In his fine book, The Changing of the Guard: the British Army since 9-11, Simon Akam sets out how Britain’s military did so badly in Iraq and Afghanistan – ‘by any sensible judgement, defeats’ – and yet swans on regardless. He too, at root, sifts apart (over 570 pages) illusion and reality, to wonder in the end ‘if this thing of British institutions struggling with both change and a new century ran well beyond the army’. Why bring in the Army here? Partly because (as Akam shows) military types (all males, note) do seem to proliferate as leaders in Britain (compared with, say the police), including in politics (Tom Tugendhat is among the former officers Akam quotes).

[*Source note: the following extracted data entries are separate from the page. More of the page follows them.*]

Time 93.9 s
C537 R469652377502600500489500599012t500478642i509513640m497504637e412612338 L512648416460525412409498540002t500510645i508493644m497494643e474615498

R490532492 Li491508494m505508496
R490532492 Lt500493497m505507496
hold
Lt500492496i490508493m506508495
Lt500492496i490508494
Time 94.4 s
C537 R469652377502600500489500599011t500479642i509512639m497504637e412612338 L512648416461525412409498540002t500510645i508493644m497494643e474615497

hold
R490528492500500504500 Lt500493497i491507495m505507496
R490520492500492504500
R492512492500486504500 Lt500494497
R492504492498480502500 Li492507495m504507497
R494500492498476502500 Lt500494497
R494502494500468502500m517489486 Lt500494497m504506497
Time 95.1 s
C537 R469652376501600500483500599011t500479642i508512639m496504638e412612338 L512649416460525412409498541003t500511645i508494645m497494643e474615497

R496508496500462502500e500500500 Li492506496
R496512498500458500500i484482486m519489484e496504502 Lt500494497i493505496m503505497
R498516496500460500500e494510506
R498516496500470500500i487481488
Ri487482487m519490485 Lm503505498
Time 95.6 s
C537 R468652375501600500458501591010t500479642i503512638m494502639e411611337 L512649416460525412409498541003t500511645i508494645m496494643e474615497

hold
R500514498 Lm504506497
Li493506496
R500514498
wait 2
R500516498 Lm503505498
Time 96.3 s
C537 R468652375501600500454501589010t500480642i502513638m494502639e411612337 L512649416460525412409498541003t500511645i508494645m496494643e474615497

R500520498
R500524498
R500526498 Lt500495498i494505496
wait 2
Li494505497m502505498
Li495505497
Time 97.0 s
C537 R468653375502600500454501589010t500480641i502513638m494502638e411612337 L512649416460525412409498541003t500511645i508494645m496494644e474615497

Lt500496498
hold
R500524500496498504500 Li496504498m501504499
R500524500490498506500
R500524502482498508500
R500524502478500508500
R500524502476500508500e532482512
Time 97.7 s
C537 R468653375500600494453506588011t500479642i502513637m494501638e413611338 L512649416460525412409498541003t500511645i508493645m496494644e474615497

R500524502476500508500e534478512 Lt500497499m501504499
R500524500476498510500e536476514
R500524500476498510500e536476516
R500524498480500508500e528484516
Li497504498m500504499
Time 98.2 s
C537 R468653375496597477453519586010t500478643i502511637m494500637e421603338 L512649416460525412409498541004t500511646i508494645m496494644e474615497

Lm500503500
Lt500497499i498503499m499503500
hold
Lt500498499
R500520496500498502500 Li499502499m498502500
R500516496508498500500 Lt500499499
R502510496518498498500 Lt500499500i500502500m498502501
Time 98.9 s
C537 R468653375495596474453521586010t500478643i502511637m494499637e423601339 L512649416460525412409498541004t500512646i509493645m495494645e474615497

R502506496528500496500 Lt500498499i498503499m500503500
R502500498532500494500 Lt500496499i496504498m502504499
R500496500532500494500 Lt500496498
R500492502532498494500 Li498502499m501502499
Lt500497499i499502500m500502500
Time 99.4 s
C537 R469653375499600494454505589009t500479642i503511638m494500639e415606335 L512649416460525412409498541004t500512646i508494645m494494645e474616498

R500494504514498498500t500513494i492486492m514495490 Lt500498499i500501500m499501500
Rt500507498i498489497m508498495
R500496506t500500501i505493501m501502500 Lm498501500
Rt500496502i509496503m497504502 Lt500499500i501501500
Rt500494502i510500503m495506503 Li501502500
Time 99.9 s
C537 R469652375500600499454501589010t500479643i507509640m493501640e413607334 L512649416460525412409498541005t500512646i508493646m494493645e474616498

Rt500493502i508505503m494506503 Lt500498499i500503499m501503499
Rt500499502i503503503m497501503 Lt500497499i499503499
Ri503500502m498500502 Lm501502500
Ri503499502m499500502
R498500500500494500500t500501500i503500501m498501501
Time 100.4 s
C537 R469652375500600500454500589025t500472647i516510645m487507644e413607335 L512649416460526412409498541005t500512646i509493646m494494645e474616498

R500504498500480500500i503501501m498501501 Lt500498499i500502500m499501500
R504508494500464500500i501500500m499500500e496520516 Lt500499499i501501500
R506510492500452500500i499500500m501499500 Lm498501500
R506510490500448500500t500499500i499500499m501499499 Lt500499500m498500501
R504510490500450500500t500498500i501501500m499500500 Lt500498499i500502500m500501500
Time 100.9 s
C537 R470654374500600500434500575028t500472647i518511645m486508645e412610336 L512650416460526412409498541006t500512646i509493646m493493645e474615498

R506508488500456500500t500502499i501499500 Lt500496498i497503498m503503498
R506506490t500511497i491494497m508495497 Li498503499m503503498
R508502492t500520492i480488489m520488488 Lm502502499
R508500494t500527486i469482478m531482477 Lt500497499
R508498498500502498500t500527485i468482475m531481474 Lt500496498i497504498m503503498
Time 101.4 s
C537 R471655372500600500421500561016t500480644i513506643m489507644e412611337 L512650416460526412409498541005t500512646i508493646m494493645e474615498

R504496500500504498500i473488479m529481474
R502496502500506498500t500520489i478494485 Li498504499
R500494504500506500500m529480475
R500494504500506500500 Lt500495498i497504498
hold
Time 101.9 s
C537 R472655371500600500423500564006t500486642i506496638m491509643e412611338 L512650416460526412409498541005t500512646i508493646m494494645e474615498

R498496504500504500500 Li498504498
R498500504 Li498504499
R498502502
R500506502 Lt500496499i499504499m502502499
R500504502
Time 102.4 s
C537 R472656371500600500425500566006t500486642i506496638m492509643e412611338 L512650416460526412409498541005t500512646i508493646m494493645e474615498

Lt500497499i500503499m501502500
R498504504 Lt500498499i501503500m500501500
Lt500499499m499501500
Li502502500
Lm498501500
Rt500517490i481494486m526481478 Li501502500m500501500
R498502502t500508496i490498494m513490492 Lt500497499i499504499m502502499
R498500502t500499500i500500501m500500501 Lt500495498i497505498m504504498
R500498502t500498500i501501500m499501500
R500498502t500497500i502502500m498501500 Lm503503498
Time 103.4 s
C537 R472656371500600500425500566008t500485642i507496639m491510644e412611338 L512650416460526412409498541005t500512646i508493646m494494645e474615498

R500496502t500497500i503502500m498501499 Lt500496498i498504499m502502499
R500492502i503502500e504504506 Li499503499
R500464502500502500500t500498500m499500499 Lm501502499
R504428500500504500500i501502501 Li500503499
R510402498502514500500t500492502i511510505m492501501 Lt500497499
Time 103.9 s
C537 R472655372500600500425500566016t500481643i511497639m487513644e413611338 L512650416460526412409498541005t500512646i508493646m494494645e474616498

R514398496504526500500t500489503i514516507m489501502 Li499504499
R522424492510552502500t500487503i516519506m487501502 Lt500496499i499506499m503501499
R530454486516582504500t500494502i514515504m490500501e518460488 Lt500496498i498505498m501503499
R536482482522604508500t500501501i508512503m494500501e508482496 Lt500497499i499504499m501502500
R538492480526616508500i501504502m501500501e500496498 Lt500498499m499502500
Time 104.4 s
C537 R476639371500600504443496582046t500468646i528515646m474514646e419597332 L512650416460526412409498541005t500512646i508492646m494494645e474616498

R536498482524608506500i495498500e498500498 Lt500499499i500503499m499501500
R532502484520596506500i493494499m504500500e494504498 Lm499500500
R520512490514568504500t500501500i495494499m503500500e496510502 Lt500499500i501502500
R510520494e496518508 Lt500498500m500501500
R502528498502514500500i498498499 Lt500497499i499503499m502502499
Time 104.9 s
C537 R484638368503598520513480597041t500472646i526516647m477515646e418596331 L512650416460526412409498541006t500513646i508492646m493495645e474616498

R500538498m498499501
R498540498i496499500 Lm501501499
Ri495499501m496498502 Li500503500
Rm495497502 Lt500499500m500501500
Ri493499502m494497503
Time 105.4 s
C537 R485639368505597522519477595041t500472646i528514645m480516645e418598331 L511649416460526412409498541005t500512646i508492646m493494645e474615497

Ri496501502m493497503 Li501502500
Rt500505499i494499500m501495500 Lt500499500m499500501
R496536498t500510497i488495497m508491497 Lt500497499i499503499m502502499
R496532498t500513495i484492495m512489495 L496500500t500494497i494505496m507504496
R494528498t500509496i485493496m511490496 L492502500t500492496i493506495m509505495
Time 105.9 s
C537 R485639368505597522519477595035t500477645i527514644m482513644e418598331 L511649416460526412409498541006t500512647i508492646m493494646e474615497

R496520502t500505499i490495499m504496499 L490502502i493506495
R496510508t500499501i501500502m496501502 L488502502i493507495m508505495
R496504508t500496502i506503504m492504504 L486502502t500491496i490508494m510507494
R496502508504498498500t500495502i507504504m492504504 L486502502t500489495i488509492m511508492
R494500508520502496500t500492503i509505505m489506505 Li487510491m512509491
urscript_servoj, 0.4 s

Akam shows that the Army is part of a British problem, with a phobia against sacking anyone no matter how big or life-threatening their failure, while bawling out privates for a speck of dust in their rifle.

After the Arena Inquiry, those in charge of MI5, Greater Manchester and British Transport Police, Manchester ambulance and fire, made grovelling apologies. Did anyone take actual responsibility in terms of consequences for their careers? What learning or change for the better in those institutions has actually happened?